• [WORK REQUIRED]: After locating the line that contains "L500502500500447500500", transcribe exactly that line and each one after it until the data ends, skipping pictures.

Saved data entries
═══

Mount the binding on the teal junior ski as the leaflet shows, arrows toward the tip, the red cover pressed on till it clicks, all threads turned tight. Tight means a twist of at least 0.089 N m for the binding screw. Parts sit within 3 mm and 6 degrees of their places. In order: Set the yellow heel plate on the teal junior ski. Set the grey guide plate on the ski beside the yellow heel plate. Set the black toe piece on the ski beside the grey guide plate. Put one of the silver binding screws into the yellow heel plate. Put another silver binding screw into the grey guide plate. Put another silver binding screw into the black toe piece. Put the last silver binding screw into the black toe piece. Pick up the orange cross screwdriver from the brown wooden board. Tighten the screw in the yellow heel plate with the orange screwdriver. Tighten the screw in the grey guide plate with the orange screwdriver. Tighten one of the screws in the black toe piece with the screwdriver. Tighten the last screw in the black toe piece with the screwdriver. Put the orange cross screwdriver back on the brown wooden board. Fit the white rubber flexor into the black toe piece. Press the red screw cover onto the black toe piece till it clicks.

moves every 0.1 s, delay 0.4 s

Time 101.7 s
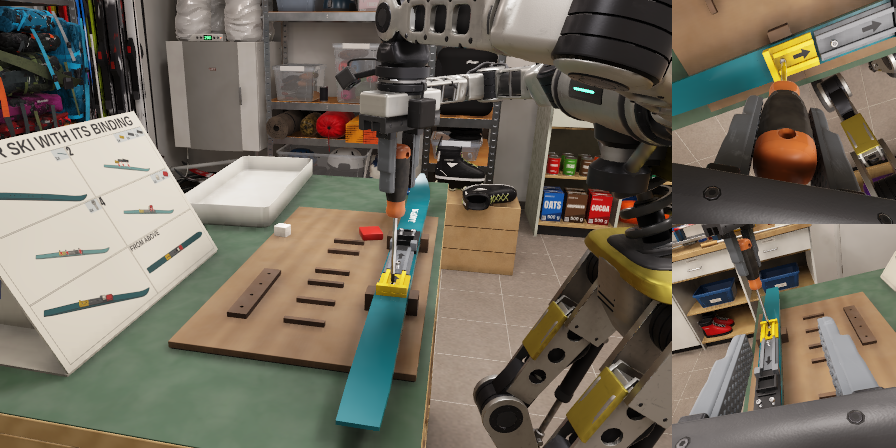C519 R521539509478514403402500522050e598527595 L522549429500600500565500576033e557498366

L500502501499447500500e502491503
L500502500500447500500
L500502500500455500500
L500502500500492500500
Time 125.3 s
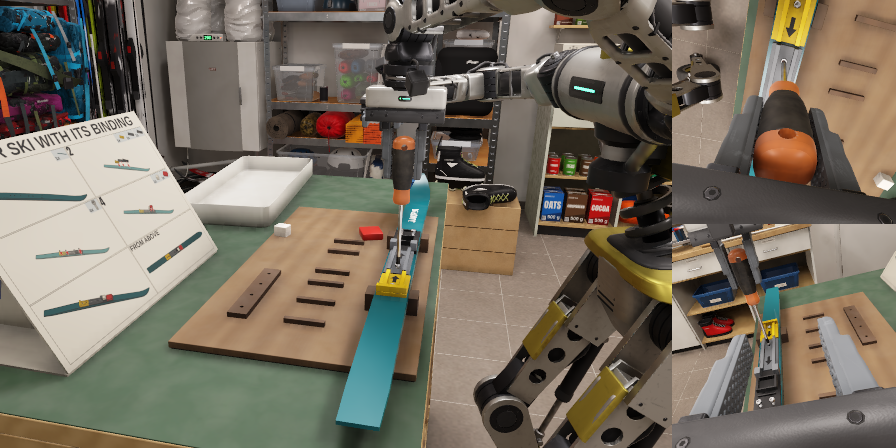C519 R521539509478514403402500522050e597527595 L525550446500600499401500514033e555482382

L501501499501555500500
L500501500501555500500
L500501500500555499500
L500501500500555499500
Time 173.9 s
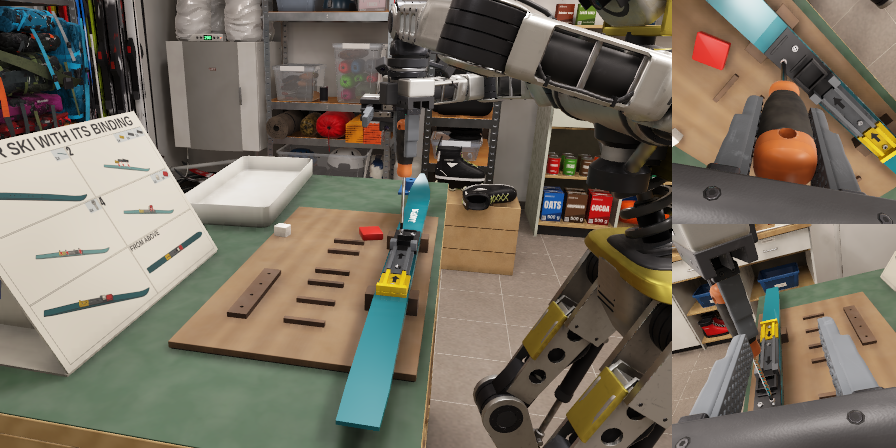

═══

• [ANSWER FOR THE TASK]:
L500502500500447500500
L500502500500455500500
L500502500500492500500
Time 125.3 s
C519 R521539509478514403402500522050e597527595 L525550446500600499401500514033e555482382

L501501499501555500500
L500501500501555500500
L500501500500555499500
L500501500500555499500
Time 173.9 s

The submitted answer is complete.